Eye For Film >> Movies >> Cold War (2018) Film Review
Cold War
Reviewed by: Richard Mowe
What a refreshing change, in the Cannes Competition, to find a film that explores with spare subtlety and rigour a bittersweet romance between two lovers.
Shot in monochrome and Academy ratio it can be seen as a companion piece to the director Pawel Pawlikowski’s Oscar-winning Ida.
Although he lives and works in Britain, Pawlikowski here returns again to his native Poland - and it comes as no surprise that the film is dedicated to his parents.
It is beautifully shot and articulated as he draws us into 1949 Poland in the ruined aftermath of war when a young musician, Wiktor (Tomasz Not), is appointed the artistic director of a new state song and dance troupe whose aim is to revive the country’s folk traditions.

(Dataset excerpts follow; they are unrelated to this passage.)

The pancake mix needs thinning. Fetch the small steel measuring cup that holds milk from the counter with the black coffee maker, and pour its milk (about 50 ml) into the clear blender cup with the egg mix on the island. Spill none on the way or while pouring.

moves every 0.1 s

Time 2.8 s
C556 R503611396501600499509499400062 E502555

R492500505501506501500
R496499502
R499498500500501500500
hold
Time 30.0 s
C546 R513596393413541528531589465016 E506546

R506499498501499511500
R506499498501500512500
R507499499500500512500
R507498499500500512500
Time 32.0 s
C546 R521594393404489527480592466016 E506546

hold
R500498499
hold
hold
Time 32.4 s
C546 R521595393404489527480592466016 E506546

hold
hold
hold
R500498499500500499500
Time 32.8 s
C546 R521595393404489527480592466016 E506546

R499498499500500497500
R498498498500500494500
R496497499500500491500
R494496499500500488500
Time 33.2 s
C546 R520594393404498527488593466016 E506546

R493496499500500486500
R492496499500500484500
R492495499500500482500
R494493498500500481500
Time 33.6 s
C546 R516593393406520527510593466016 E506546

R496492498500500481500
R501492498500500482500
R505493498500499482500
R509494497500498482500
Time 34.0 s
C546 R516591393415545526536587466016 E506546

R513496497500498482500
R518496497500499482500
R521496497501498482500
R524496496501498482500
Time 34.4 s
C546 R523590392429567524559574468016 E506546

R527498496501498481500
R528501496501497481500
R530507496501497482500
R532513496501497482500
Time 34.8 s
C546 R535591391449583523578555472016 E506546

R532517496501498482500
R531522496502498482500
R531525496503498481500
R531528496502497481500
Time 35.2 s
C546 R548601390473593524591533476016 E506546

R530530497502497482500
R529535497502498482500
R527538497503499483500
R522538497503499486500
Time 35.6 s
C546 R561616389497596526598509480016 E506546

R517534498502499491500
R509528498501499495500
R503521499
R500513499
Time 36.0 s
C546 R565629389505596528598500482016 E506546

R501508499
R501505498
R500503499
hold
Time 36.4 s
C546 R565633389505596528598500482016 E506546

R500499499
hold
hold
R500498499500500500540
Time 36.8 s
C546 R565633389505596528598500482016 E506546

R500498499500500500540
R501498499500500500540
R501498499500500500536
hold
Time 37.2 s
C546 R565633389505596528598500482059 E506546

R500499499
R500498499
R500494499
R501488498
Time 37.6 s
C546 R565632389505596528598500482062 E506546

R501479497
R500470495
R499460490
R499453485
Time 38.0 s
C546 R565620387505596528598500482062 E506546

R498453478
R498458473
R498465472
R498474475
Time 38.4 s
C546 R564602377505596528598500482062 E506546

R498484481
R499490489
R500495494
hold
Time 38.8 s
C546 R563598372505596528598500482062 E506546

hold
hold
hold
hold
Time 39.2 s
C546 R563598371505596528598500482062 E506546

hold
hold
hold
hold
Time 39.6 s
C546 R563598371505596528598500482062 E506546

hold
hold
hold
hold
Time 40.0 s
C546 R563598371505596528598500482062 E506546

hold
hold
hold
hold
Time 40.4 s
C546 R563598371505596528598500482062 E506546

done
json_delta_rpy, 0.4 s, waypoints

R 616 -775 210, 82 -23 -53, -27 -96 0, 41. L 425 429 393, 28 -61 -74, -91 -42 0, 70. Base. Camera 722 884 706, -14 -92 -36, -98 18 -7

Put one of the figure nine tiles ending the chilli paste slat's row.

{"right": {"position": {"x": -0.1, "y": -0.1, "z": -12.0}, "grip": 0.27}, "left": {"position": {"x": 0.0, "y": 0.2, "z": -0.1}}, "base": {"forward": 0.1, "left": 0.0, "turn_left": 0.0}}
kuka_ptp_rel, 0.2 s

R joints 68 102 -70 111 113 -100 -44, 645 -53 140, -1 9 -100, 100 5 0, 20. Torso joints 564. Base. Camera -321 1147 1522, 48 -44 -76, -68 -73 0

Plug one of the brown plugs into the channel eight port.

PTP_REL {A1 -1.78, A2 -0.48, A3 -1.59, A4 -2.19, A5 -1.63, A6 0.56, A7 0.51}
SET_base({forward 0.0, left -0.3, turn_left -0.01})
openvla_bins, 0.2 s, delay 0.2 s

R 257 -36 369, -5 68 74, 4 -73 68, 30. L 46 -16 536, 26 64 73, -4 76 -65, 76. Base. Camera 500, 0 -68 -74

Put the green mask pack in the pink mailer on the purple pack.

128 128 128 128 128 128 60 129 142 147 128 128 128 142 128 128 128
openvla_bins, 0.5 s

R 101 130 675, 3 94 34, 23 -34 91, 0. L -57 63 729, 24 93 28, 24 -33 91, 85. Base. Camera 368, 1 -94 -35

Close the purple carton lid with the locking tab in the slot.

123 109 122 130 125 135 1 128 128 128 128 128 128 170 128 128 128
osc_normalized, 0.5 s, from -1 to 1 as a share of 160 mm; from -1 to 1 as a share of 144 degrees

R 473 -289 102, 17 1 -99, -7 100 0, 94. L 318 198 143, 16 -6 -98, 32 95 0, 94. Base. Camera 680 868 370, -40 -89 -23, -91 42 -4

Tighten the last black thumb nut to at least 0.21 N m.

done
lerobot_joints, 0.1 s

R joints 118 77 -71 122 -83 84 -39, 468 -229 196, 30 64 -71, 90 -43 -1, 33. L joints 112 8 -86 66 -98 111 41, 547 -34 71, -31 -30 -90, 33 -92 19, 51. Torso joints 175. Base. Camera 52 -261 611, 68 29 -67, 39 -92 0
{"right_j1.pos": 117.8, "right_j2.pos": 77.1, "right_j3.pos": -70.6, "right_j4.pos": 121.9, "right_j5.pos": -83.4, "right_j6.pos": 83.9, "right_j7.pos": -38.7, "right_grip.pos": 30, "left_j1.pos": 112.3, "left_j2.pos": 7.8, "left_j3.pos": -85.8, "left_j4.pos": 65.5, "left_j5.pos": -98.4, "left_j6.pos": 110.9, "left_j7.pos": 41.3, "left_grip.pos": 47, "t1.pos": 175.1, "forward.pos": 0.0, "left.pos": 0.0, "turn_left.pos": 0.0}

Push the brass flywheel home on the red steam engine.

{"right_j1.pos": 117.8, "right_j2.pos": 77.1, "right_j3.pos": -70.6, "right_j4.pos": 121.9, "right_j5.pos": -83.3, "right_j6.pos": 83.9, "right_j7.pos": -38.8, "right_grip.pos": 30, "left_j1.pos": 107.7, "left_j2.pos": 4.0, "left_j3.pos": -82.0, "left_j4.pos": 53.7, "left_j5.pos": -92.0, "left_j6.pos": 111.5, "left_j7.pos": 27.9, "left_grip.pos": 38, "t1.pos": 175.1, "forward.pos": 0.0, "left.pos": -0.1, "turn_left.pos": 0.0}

Among the auditioning performers is a young woman, Zula (superbly played by Joanna Kulig), whose spirit as much as her talents catches his eye. There follows a triumphant début in Warsaw, followed by Berlin. Wiktor defects but Zula declines and returns to Poland.
After five years of separation they come together in Paris with Zula convinced that she can make the relationship work. After their French idyll, Zula decides again to return to Poland. She is followed by Wiktor, in the full knowledge he faces prison as a defector. Meanwhile Zula has married a party boss and had a child. In a fine piece of manipulation she manages to get him a reprieve.
The time is now in the Fifties, but the initial thrill of their relationship has faded and they cannot come to terms with their new conflicted status. The romance, as it probably was from the start, is doomed.
Pawlikowski is a master of understatement and economy with nary a word or shot out of place. This film deserves to find the same success and audience interest as Ida and judging from reactions in Cannes, that looks distinctly possible.